The medical records of 175 patients with metastatic RCC treated with sunitinib at eight Italian institutions were retrospectively reviewed. Alterations in left ventricular ejection fraction (LVEF) and blood pressure were evaluated. Patients with preexisting cardiac risk factors were specifically scrutinized for increased expression of cardiac changes.
Grade 3 hypertension was seen in 17 patients (9.7%); in 12 of these 17, hypertension developed after receiving the third sunitinib cycle. Among these 17 patients, 12 (70.6%) also experienced left ventricular systolic (LVEF) dysfunction; in all, 33 of the 175 patients (18.9%) developed some degree of cardiac abnormality, of which 12 were classified as grade 3 LVEF dysfunction and/or congestive heart failure (CHF) (6.9%). Significant univariate associations for predictors of CHF were history of hypertension (P = 0.008), history of coronary heart disease (P = 0.0005) and prior treatment with an angiotensin-converting enzyme inhibitor (P = 0.04). Multivariate analysis suggested that a history of coronary artery disease [odds ratio (OR) 18, 95% confidence interval (CI) 4-160, P = 0.005] and hypertension (OR 3, 95% CI 1.5-80, P = 0.04) was the only significant independent predictors of CHF.

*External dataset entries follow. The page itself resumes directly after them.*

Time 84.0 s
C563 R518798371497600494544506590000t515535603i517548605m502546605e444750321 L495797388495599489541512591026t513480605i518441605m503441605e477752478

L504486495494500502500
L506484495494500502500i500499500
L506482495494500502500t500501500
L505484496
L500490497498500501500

Patients undergoing sunitinib, especially those with a previous history of hypertension and coronary heart disease, are at increased risk for cardiovascular events and should be monitored for exacerbations of their hypertension and for evidence of LVEF dysfunction during treatment.
近期数据显示,心脏毒性是接受舒尼替尼治疗患者中一种潜在的重要副作用。我们回顾了接受该药物治疗的转移性肾细胞癌(RCC)患者的心脏不良事件。
回顾性分析了意大利8家机构中175例接受舒尼替尼治疗的转移性RCC患者的病历。评估左心室射血分数(LVEF)和血压的变化。对存在心脏危险因素的患者进行了特别检查,以观察心脏变化的增加情况。
17例患者(9.7%)出现3级高血压;在这17例患者中,12例在接受第三个舒尼替尼周期后出现高血压。在这17例患者中,12例(70.6%)还出现左心室收缩功能障碍(LVEF);总共175例患者中有33例(18.9%)出现了某种程度的心脏异常,其中12例被归类为3级LVEF功能障碍和/或充血性心力衰竭(CHF)(6.9%)。CHF预测因素的显著单因素关联包括高血压病史(P = 0.008)、冠心病病史(P = 0.0005)和既往使用血管紧张素转换酶抑制剂治疗(P = 0.04)。多因素分析表明,冠心病病史[比值比(OR)18,95%置信区间(CI)4 - 160,P = 0.005]和高血压(OR 3,95% CI 1.5 - 80,P = 0.04)是CHF仅有的显著独立预测因素。
接受舒尼替尼治疗的患者,尤其是有高血压和冠心病病史的患者,发生心血管事件的风险增加,在治疗期间应监测其高血压的加重情况以及LVEF功能障碍的证据。